Fields Academy Shared Graduate Course: Mathematical Introduction to Machine Learning
Description
Registration Deadline: January 21st, 2025
Instructor: Professor Maia Fraser, University of Ottawa
Course Dates: January 8th - April 4th, 2025
Mid-Semester Break: February 17th - 21st, 2025
Lecture Times: Wednesdays, 4:00 PM - 5:20 PM (ET) | Fridays, 2:30 PM - 3:50 PM (ET)
Office Hours: Fridays, 10:30 AM - 12:30 PM (via Zoom)
Registration Fee: PSU Students - Free | Other Students - CAD$500
Capacity Limit: 50 students
Format: Hybrid synchronous delivery
- In-Person (for uOttawa students)
- Online via Zoom (for non-uOttawa students)
Course Description
This course will introduce mathematics graduate students to Machine Learning, giving an overview of methods and their properties from a mathematical point of view. The course assignments and project will involve adjustable amounts of theoretical and practical work. No previous experience in machine learning or coding is required, just graduate-level mathematical maturity, curiosity about machine learning, and the willingness to acquire some coding experience as we go, though the amount of this can be adjusted.
We will start with a brief look at the formalization of learning. We will then see this formulation in action through a variety of linear techniques: first, we revisit the familiar Ordinary Least Squares algorithm and some of its variants from this perspective, then Discriminant Analysis; finally, we cover Support Vector Machines (SVMs) and their underlying mathematics. We then look at reproducing kernel Hilbert spaces (RKHS) and the so-called kernel trick which gives rise to a wide-range of non-linear learning algorithms known as kernel methods; these are “kernelized” versions of linear methods. The core of the course then focuses on learning theory: VC Theory and PAC learning. We then consider more elaborate learning methods, such as boosting, from this perspective, and we also study neural networks (Perceptron, CNNs) from a mathematical point of view. Finally, depending on time and student interest, we will cover additional topics chosen from: Reinforcement Learning, Manifold Learning, Algorithmic Stability...
Text: Foundations of Machine Learning by Mohri et al (2012/2018) https://cs.nyu.edu/~mohri/mlbook/, plus handouts of mine and links to various online resources.

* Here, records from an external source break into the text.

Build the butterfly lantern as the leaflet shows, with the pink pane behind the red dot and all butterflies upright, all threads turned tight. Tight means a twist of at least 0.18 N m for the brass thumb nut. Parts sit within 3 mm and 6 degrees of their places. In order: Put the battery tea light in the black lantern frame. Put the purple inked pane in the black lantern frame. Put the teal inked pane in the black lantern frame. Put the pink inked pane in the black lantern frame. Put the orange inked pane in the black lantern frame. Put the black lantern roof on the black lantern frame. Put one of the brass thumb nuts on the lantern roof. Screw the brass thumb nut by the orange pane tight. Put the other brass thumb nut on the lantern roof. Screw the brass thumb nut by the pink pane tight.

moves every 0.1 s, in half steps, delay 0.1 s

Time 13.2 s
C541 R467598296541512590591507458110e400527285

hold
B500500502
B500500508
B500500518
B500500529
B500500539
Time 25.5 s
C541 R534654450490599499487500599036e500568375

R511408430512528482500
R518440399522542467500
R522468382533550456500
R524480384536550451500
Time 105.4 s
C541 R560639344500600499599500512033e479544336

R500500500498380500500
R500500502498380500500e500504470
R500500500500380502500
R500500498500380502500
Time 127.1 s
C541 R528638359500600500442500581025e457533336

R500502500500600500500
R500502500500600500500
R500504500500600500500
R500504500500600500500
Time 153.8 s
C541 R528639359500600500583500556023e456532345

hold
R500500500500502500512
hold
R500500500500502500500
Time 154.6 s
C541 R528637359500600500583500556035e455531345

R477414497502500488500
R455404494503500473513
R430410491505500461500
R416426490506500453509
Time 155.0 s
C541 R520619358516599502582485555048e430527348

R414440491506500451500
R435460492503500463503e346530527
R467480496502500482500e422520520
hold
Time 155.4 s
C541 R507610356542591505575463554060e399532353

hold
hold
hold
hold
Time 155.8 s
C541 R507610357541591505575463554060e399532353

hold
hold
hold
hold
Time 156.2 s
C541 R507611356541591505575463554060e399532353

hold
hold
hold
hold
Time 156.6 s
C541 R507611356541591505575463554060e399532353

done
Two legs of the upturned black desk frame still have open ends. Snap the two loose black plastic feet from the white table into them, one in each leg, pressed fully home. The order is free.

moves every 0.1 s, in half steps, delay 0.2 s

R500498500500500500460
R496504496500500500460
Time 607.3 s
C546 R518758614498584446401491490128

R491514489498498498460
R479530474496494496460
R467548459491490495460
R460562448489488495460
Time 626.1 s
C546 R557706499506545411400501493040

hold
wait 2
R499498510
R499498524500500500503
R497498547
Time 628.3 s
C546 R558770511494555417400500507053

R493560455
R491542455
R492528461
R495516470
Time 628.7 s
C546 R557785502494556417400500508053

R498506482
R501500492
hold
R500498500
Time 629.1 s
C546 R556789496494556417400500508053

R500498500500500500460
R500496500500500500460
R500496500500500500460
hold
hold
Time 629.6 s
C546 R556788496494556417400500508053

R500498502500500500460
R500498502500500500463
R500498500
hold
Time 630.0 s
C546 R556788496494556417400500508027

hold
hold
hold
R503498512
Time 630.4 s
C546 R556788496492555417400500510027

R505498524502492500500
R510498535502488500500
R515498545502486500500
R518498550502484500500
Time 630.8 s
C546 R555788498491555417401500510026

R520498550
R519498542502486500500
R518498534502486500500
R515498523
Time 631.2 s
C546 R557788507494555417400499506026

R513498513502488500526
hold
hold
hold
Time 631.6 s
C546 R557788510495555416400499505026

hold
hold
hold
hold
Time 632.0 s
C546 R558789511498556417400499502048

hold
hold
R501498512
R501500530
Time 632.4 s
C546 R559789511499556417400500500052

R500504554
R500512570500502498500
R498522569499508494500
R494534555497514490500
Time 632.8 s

Course work: There will be 3 homework assignments, one midterm (in-person for uOttawa students, online for others), and a final project that is done in small teams over the space of 4 weeks. On homeworks and project there will be some flexibility in the amount of theory vs. implementation that you do, as well as the types of data you choose to work with. The hope is to tailor this course to your particular interests and background. No instruction in coding will be given but there is ample time to learn as you go and the demands will grow gradually and remain moderate. The midterm will include some basic questions to test familiarity with the material, as well as one or two proof-based questions. Submission of homework and project will be via the Fields Moodle (as well as submission of the midterm for non-uOttawa students).
Grading scheme: Tentative only - may be adjusted depending on enrolment and TA support. HW1 and HW2 will be graded and each count for 14% of your grade, HW3 will be pass-fail and count for 2% of your grade, the midterm will count for 30% and the final project (done in small groups) for 40% - it will serve as a take-home exam.